General characteristics
A hump is a structure located on the territory and intended for the formation or disbandment of freight trains. In essence, it is an embankment on which railway tracks are laid. The design consists of three main sections: the sliding part, the hump and the drain part. The train moves up the hill using a locomotive. Then each car, under the influence of gravity, independently rolls down to its destination along the descent part, which is located on a slope. Between the cars or trailers (several connected cars) rolling down the hill, an interval is formed that is sufficient to change the switches in accordance with the train formation plan. The rolling speed of the cars is regulated by brake positions, which are equipped with car retarders.
Basic Concepts
The top of a hill is its highest point. Typically its height is from 3.5 to 4.5 meters. Here, wagons or trailers are sent to the sub-hill tracks to their destinations. The height of a slide is the difference between its top and the calculated point of the most unfavorable path for sliding down the hill. The height is calculated in such a way as to ensure the passage of a car with poor driving characteristics under unfavorable natural conditions to the design point, which is taken with a margin at a distance of 50 m from the end of the braking position of the most difficult track. The hump of a hump is its transfer part, from which the car or trailer begins its independent downward movement.

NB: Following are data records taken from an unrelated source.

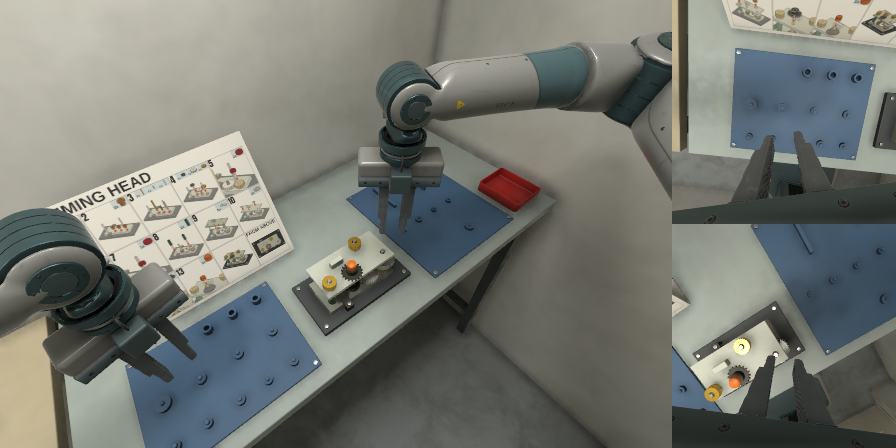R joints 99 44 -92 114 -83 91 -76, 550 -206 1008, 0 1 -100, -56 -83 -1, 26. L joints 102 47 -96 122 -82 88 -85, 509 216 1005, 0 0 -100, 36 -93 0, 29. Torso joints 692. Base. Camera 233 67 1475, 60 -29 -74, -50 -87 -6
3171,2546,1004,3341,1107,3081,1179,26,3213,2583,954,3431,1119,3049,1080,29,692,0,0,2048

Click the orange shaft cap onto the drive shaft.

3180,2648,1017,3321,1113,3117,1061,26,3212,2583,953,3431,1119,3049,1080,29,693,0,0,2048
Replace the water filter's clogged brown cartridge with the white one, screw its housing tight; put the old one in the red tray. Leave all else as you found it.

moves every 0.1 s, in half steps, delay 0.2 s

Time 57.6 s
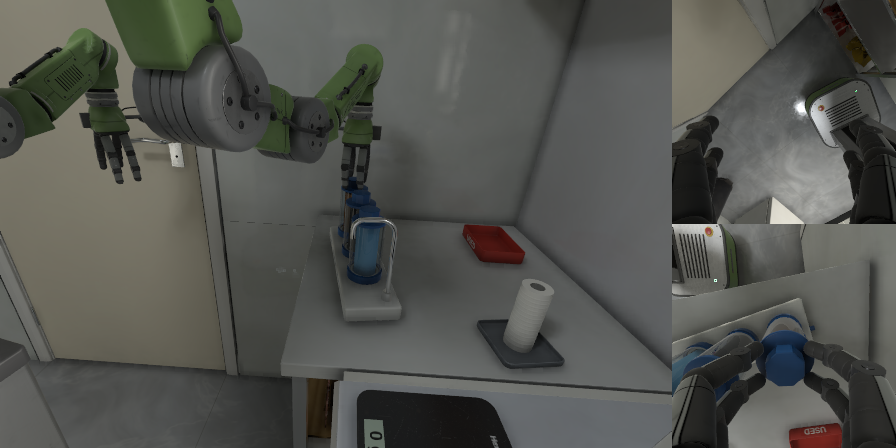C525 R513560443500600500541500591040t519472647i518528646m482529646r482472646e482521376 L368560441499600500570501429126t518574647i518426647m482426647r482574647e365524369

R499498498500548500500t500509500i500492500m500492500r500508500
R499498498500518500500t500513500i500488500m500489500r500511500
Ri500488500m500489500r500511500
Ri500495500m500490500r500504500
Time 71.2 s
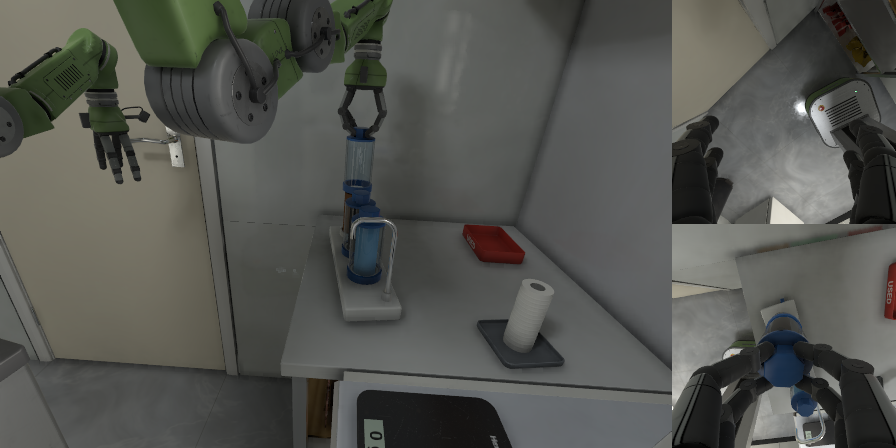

The sliding part is the area between the last turnouts of the foothill neck of the receiving park and the top of the hump. This zone, as a rule, is equipped with a counterslope for the convenience of uncoupling cars and stopping them. The descent part, accordingly, is the area between the top of the slide and the beginning of the marshalling yard. In this case, the section of the path with the greatest steepness is called high-speed.
Types of hump humps
Slide complexes can be either one-sided or two-sided. The latter are usually used in particularly large sorting facilities, with a large volume of work in both directions. Previously, slides were built only in areas with a natural slope of the ground. Many of these slides are still in use today. Later they began to build slides with an artificial slope.
The methods used to brake cars may also differ. It all depends on the point at which the sorting hump is located. The stations that were built around eventually ended up within the city. These are subject to special requirements. We are talking about silent operation of retarders and switch drives, special rules for dissolution and limited access to the station territory.
Types of marshalling yards
The sorting yard can be the same length as other station parks, or shortened. Shortened trains are most common in America, where favorable terrain and large distances between stations make it possible to create especially long trains. Shortened trains, assembled in one sorting yard, are connected to other half-trains on the departure routes. However, there are cases when it is more expedient to design long sorting yards. It all depends on the specific region.
The latest generation hump humps provide the ability to locally control elements such as turnouts and indicators for receiving/dispatching parks, with the ability to check all necessary circuits and dependencies. It is less common to see a railway, a marshalling yard in particular.
Braking of releases in the hill zone
The first braking of the release occurs in the hump zone to form following intervals. It is carried out by one or two TP (brake positions). The next braking is targeted and occurs in the park area, when the car reaches its destination.
In addition to the clamp-type retarders known at the stations of Russian Railways, other braking systems are also used. For example, at stations located near residential areas, rubber-coated rails are used to reduce the speed of trains. The friction force that occurs when a metal wheel moves over a rubber coating is regulated using a retarder. The most promising are the hump brake positions equipped with permanent magnets. They are most effective at high cutting speeds (more than 20 km/h).
Braking of trailers in the park area
In park areas, to slow down cars or trailers, a certain number of point retarders are installed, which provide quasi-continuous speed control. The most recognized at the moment are point hydraulic piston models of retarders. They are activated when the wheel flange hits the retarder piston mounted on the rail journal. If the rolling speed is exceeded (recorded using a special sensor), the excess kinetic energy is extinguished when the piston moves down.
In Europe, the hydraulic spiral retarder is also widely used. As the car passes over it, the flange of the wheel engages the spiral protrusion of the cylinder, the latter makes a revolution, taking part of the energy of the wheel. The resistance that the car retarder will provide depends on how much the car speed exceeds the norm.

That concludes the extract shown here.